Mercedes receives approval for a level 3 driver assistance system

Mercedes will be allowed to sell a level 3 driver assistance system from 2022. In this way, the S-Class comes a little closer to autonomous driving.

Mercedes receives approval for a level 3 driver assistance system

Photo Credits: Mercedes-Benz / promo

As the world's first car manufacturer, Mercedes will be allowed to sell a level 3 driver assistance system from 2022. In this way, the S-Class comes a little closer to autonomous driving.

From 2024, every newly delivered Mercedes will have the system called Nvidia Drive, as Nvidia and Daimler have already announced. The SoC called Orin is based on the Ampere architecture and includes, for example, a system software stack for AI applications. Mercedes-Benz and Nvidia want to jointly develop automated driving functions that include, for example, an automated level 4 parking function. As early as the first half of 2022, customers will be able to buy the Drive Pilot from the Swabian car manufacturer and thus be able to drive at speeds of up to 60 km / h in traffic jams, as Mercedes announced in a press release.

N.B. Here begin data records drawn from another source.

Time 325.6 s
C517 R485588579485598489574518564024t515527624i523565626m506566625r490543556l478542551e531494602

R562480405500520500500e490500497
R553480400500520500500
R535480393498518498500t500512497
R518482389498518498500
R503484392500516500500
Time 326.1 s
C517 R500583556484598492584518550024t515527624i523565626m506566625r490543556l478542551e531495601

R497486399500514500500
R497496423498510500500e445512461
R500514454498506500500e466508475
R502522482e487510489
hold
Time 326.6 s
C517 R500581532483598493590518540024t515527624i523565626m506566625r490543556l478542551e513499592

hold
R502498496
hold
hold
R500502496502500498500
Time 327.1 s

Autonomous driving is only allowed up to 60 km / h in traffic jams

Mercedes-Benz is the first car manufacturer to bring a car onto the market that meets the legal requirements of UN-R157 for level 3 vehicles. Although the Bavarian competitor Audi had already presented the A8 with a traffic jam assistant in 2017 and sold it on the market, no A8 driver has been able to activate the level 3 system because the permit is missing.

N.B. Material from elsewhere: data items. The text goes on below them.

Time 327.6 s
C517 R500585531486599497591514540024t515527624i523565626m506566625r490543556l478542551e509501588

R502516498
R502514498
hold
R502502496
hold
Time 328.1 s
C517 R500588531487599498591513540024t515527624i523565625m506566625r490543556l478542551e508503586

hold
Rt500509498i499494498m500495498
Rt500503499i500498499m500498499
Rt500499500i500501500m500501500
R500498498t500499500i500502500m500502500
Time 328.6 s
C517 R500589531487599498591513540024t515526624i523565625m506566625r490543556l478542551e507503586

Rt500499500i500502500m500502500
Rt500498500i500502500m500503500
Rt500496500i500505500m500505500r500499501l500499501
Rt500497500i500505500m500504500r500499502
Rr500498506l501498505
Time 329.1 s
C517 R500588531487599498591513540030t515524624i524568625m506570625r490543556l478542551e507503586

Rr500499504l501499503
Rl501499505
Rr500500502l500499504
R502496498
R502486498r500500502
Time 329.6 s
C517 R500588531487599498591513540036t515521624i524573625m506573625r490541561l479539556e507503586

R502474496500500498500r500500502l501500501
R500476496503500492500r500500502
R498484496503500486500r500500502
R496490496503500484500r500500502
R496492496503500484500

Only now, in December 2021, has the Federal Motor Transport Authority certified the Level 3 system for both the S-Class and the fully electric version called EQS. Initially, the Drive Pilot option in Germany can only be used on certain motorways. In other countries, highly automated driving is still not available and is in the test phase. The Drive Pilot can take over vehicle control in traffic jams up to a maximum of 60 km / h on German autobahns and, for example, initiate braking maneuvers independently. While the Drive Pilot is working, the driver can watch a film or answer e-mails on the central touchscreen, but must always keep an eye on the steering wheel and be ready to take control.

Lidar sensors and redundancy

S-Classes or Mercedes EQS that have already been delivered or ordered cannot be equipped with the Drive Pilot. Only vehicles ordered from mid-December 2021 can drive up with the Drive Pilot - for a surcharge. In addition to the sensors from the driver assistance package, Mercedes also installed a lidar sensor and a camera with a microphone in the rear window so that the vehicle can detect blue lights from emergency vehicles. There is also a moisture sensor in the wheel arch. The on-board network is redundant, as is the steering and braking system. In this way, the driver can take over the steering again at any time if, for example, the automated driving system fails.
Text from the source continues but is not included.